Prices Are Skyrocketing, But Only For Things You Actually Need

Courtesy of: Visual Capitalist

The way that economic data is presented, we often think of inflation as a singular number representing a general increase in prices.

For example, it might be reported that nominal GDP growth was 3%, and that inflation was 2%. Since the inflation represents a rise in price levels, we subtract it from the nominal rate to get a real GDP growth of 1%.

But in reality, price changes do not affect products and services in such a uniform and simple fashion. In the above example, all goods aren’t increasing in price at a 2% rate – that’s just an average. What really happens is that there is a full spectrum of price changes: some goods end up falling in price, while other goods get more expensive.

What’s Actually Getting More Expensive?

This week’s chart looks at the change in prices of consumer goods since 1996, using data provided by Mark J. Perry of AEI’s Carpe Diem blog.

Here’s his original chart, which is also very telling:

Price changes from 1996 to 2016

The average price increase, as shown by the CPI (Consumer Price Index), is 55% over the last 20 years. Meanwhile, the prices of individual sub-categories have a much wider variance.

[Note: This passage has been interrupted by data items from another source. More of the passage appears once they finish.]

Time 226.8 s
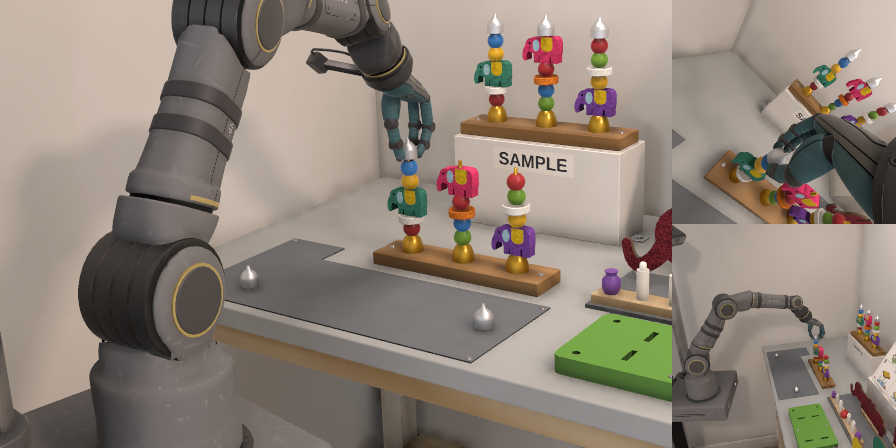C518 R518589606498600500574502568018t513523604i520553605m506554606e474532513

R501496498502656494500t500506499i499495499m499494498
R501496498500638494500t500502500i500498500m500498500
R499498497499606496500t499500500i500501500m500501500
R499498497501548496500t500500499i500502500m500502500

The good news is that the price of technology is generally getting cheaper. Software, TVs, wireless, and new cars have all come down in price relative to the CPI. Clothing, toys, and furniture are also way more affordable than they were 20 years ago.

The bad news? Most of the above items are not the ones that really matter to most of us. The things we actually need to live healthy and fruitful lives – education, food, healthcare, childcare, and housing – are all skyrocketing in cost.

Tuition costs have soared 197%. Textbooks have more than tripled in price, going up 207% since 1996.

Taking care of our loved ones is more expensive. Healthcare and childcare costs have risen almost as much: 105% and 122% respectively.

Meanwhile, basic necessities such as shelter and food have increased at rates higher than the CPI as well. Housing costs are 61% higher and food is 64% more expensive.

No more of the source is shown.